A former friend paid for my plane ticket to move from Nashville to Seattle to stay off the streets and because not getting mental health resources was dangerous to myself and those around me. I move up here and make a lot of the same mistakes while in the process of recovery only to end up nearly as vulnerable, dangerous, and unhealthy as I was in Nashville. Community leaders here will tell you they don’t owe you anything and to seek peer or professional help.
They completely fail to comprehend the necessity for a balance of all three. This is how we end up with such rampant abuse of power by sending these people off to make their own communities. This only serves to increase vulnerability. It gets to a point where there is little leeway for not towing the line of whichever community you’re in. And you allow for it because it’s in the name of safety. Because if you don’t allow for it, you will be affected by it.
This gives little room for error because it does not allow for questioning how accountability works. It creates an environment in which critical elements of what allow peers and professional help to even function.
But if I say “you are creating a society of victims.” thankfully you have a stopgap in your rhetoric preventing that phrase from meaning anything other than what you’ve been conditioned to. I might not choose that phrase outside the context of this paragraph, and I know you probably don’t like being told it’s hard being objective—or at least that’s generally what this point is reduced to at the end of the day to sweep it under the rug.

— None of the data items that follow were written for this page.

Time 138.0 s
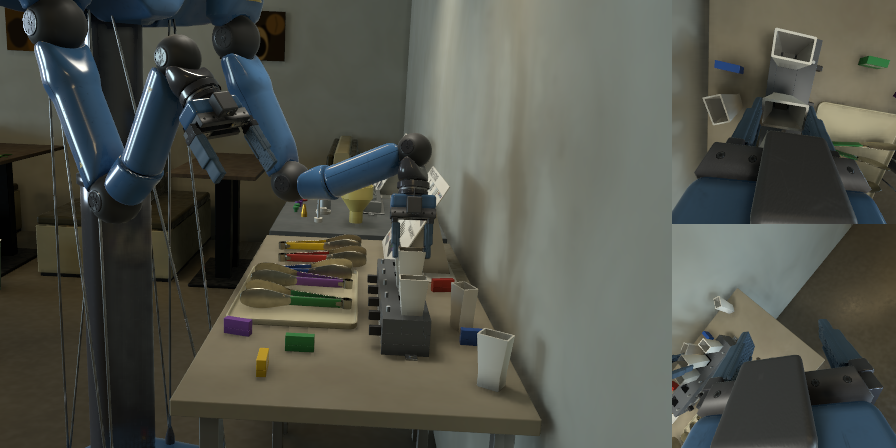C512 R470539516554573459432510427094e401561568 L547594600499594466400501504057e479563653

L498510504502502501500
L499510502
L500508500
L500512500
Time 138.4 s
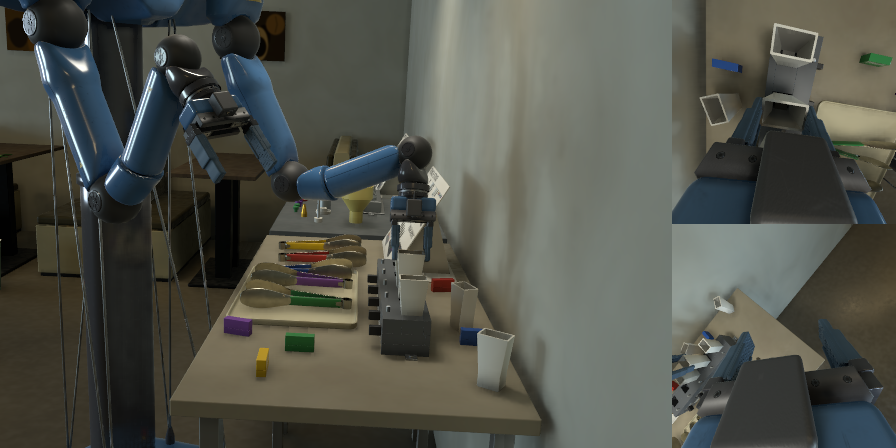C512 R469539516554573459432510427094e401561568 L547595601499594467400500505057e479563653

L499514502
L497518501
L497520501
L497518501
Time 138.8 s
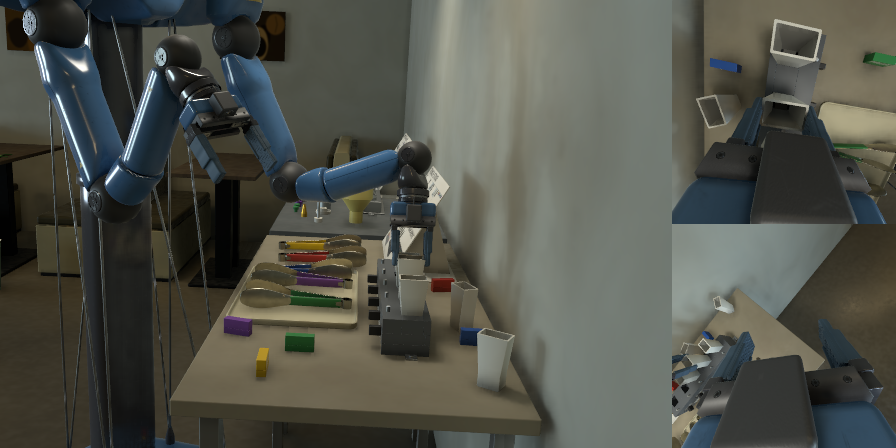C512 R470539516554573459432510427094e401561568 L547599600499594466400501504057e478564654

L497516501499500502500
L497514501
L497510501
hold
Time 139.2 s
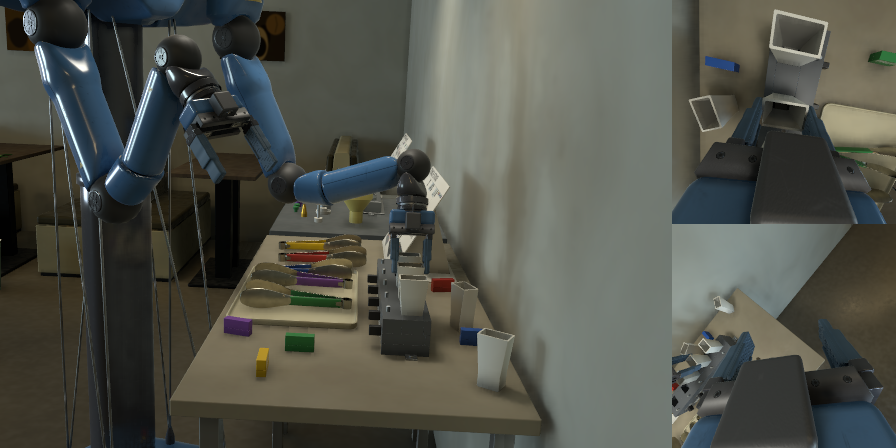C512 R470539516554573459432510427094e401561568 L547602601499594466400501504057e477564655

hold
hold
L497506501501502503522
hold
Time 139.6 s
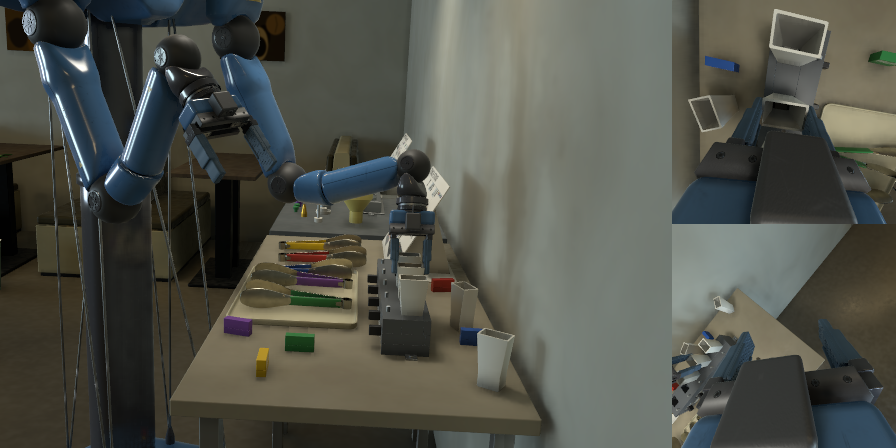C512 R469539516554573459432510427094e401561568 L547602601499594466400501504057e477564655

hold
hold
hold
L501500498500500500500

These things happen to protect us from toxic, lying, and manipulative people. We don’t like admitting we are doing anything wrong. Especially when posts like mine whose intentions are a cry for help and a plea for everyone to ‘be better’ are seen as toxic, lying, and manipulative. Or that sentence, for that matter. And this is where it starts, losing that sense of reality. The true harm this all causes is the gaslighting- or basically convincing someone they are ‘crazy’ for lack of a better term for expressing things that are not. This is harm on a level that is far more destructive than any of us know.
And when I confront group leaders about this problem in the overarching community, or individuals. “Not my problem.” They are afraid too, and I don’t blame them one bit. I was afforded with the privilege to have experiences I’ve had to put into words and deconstruct how harmful all this is. I was not afforded the privilege to say it in such a way that has been acted upon by anyone in power in any responsible way. And watching all this go happen before my eyes feels consumes me with a constant feeling of being trapped with nowhere to go. It’s like I’m trapped in a coffin. Partly grieving, partly panicking. For you. For myself. I’m banging on my casket, screaming that they’re preparing caskets for you as well. And you’re sitting here reading this, behaving exactly as anyone else at a funeral would. Probably trying to forget, trying to fuck, or lessen the emotional impact of being faced with mortality.